We are an SME working across civil, structural and MEP engineering practices. As a senior management team we have embraced digital because we see it as central to our desire to engage directly with clients as a genuine professional services business. We want to be in a place where we can price our work on the basis of the value we add through the asset lifecycle. The alternative is to be trapped into delivering increasingly commoditised design packages as part of a contractors supply chain. 

Leadership for a digital environment
In my contribution to these think pieces, I want however to focus on leadership and culture. Ultimately this is all about changing how the business operates and SMTs must be front and centre in driving change. Whatever your strategic intent, it must translate into changes to process and culture at all levels of the business. Consultancy is still about the people in the business – but we needed to drive behavioural change so that they can thrive in an environment that is now predominantly digital.

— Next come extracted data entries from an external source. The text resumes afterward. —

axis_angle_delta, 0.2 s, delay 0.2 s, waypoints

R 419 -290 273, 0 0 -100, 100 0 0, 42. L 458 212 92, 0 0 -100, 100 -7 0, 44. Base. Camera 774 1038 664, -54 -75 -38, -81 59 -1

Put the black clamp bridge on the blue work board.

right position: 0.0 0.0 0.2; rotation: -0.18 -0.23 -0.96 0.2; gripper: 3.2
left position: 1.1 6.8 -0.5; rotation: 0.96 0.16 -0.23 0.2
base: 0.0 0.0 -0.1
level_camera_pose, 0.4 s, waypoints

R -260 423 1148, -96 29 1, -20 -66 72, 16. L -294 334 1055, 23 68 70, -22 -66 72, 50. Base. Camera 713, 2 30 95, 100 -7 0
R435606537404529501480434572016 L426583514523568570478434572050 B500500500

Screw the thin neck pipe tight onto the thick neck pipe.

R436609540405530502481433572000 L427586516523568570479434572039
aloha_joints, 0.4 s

Two moments of realisation
We took the decision to fully embrace digital in 2011 following an unsatisfactory experience on a project that used 3D modelling. The project wasn’t a failure but it did make clear to us that as a business we didn’t have the capability to fully exploit technologies that were beginning to transform how our clients expected to engage with the supply chain.

Around the same time, we had a second moment of realisation. The greatest value of Building Information Modelling (BIM) was not in generating 3D models but in exploiting the underlying data to help clients make better decisions. That isn’t to say that models don’t bring benefits for design co-ordination and enabling pre-construction walkthroughs. However, for the business they were really just another commodity product.

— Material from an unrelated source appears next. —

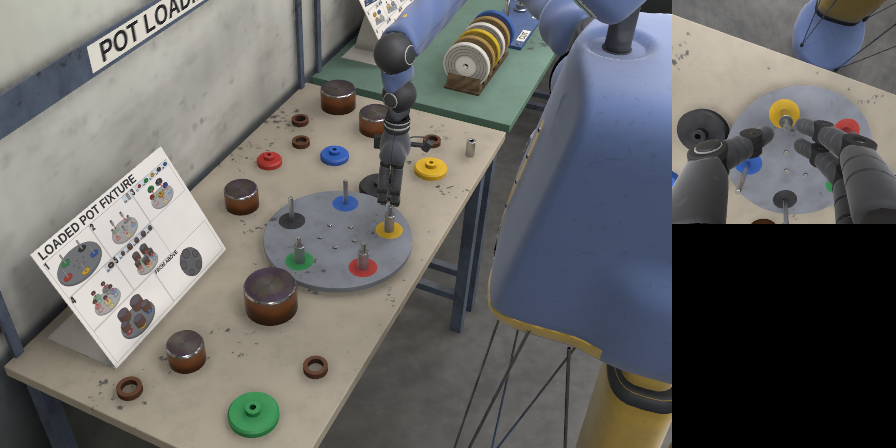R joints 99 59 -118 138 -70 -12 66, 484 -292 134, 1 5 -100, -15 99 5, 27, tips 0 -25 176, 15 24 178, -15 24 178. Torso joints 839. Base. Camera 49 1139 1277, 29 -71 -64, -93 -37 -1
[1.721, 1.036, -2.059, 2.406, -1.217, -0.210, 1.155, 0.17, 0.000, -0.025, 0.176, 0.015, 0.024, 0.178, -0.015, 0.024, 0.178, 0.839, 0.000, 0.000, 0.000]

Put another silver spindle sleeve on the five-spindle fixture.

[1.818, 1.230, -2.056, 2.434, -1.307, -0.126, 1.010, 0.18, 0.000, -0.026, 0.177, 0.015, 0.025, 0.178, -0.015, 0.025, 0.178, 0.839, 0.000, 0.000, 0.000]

Consultancy is still about the people in the business – but we needed to drive behavioural change so that they can thrive in an environment that is now predominantly digital. Steven Hale, Crofton

Tackling legacy culture
So against this backdrop we had to think hard about what the firm needed to do to align our practices with that strategic objective to be a direct provider of high value professional service.

As with any change programme the business faced a host of legacy culture, practice and workflows. A key challenge for Crofton was to close any perceived gap between engineering and BIM so that everyone in the business, no matter what their status or position in the hierarchy, was using the new digital tools consistently.

I am not going to lie and say this has always been easy. We have at times struggled to align the intent of the SMT with the behaviours and cultural norms of middle management and front-line practitioners. This means we haven’t always exploited the full capabilities of technology and that we have periods where progress has been quite linear.

Never waste a good crisis
Our response to COVID 19 has been turning point – and one we’ve embraced it to create the step-change we’ve been looking for.

At the start of the crisis, to keep furloughed or under utilised staff engaged with the business we invested in a training platform backed up with high-quality training.

Getting everyone on this platform has turned out to be key in overhauling workflows and driving a consistent use of software tools. This has delivered the homogeneity necessary at the whole business level to create and manipulate high quality data that can underpin a much wider offering of high value services to our clients. It really is vital to make sure data isn’t trapped inside individual projects and private pools.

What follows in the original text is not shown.